Семена разлетелись и дали ростки.
Одно семечко пустило росток и стало нашим деревом, вот тень его ветки елозит по подоконнику.
Другое стало воспоминанием одной девочки, которая хотела быть мальчиком, – в детстве на маскарад ее одели котом в сапогах, и все кругом норовили дернуть за хвост и в конце концов оторвали, так и пришлось ходить с хвостом в руке.
Третье семечко проклюнулось много лет назад и стало юношей, который любил, когда я чесала ему спинку, и ненавидел ложь, особенно когда начинали уверять со всех трибун, что смерти нет, что записанные слова – это что-то вроде трамвая, увозящего в бессмертие.

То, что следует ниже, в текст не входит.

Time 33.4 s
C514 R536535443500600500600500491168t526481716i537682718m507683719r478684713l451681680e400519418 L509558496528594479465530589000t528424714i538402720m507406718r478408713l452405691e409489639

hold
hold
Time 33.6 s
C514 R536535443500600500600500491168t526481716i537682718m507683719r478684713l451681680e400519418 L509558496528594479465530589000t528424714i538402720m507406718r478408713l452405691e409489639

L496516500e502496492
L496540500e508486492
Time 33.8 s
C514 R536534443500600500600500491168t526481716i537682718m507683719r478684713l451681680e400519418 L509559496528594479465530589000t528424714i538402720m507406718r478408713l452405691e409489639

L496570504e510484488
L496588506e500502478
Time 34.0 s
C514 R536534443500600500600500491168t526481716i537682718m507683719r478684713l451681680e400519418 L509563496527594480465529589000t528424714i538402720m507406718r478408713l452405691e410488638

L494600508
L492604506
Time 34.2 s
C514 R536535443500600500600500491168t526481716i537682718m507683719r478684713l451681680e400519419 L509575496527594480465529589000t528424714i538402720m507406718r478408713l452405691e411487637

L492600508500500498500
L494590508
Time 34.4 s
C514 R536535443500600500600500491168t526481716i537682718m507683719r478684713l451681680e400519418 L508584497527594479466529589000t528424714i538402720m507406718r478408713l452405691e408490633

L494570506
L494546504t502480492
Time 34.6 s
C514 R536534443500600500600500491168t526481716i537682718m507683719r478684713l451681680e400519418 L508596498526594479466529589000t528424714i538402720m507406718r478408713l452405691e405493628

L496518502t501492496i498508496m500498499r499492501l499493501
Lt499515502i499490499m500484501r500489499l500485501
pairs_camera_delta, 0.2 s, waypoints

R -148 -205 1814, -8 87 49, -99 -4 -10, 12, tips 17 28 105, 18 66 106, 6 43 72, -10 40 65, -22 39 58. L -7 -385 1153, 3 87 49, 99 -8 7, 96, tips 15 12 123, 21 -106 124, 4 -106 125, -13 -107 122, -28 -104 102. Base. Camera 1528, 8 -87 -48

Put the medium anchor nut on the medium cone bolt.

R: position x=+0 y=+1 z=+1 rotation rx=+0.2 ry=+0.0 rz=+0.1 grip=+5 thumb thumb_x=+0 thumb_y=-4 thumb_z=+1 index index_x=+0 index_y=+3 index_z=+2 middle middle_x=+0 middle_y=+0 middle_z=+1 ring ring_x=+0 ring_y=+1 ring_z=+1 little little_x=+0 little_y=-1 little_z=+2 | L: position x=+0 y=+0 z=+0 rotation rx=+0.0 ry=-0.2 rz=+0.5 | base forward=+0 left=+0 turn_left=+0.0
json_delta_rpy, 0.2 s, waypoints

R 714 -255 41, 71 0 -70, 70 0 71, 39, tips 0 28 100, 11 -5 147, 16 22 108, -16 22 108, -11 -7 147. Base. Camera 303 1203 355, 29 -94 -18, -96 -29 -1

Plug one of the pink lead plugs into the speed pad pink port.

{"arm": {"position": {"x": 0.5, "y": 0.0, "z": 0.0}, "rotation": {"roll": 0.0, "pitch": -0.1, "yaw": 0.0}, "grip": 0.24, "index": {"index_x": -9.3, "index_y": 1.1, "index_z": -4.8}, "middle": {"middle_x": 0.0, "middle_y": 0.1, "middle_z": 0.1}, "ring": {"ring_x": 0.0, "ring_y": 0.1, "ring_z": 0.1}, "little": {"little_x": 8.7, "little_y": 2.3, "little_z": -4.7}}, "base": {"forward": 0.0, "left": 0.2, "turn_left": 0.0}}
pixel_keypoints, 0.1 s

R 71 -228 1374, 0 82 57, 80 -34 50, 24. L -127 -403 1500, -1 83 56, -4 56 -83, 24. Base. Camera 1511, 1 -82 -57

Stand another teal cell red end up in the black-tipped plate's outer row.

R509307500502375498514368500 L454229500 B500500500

По гороскопу друидов он был морковкой.
Перед тем как сжечь дневник вместе со всеми своими рукописями, он написал последнюю фразу, ужасно смешную: «Дар оставил меня» – я успела прочитать до того, как ты вырвал из моих рук ту тетрадку.
Стояли у костра и поднимали от жара ладони к лицу, глядя на кости пальцев, которые проступали сквозь прозрачную красную плоть. Сверху падали хлопья пепла – теплые сгоревшие страницы.
Да, чуть не забыла, а потом все сущее снова соберется.
Вовка-морковка, где ты сейчас?
И что же это получается? Юлия-дурочка старается, шлет ему письма, а жестокосердный Сен-Пре отделывается короткими шутливыми посланиями, иногда в стихах, рифмуя селедок и шведок, амуницию и сублимацию, засранное очко и улыбку Джоконды (кстати, ты понял, чему она улыбается? – я, кажется, поняла), пупок и Бог.
Любимый мой!
Зачем ты это сделал?
***
Оставалось только выбрать себе войну. Но за этим, понятно, дело не стало. Уж чего-чего, а этого добра у непобитого отечества хлебом не корми, и дружественные царства, не успеешь толком и газету развернуть, уже ловят на штыки младенцев да насилуют старух. Почему-то особенно бывает жалко невинно убиенного царевича в матроске. Женщины, старики и дети как-то привычно проскальзывают мимо ушей, а тут матроска.
Отставной козы барабанщик соло, над колокольней хмарь, родина-мать зовет.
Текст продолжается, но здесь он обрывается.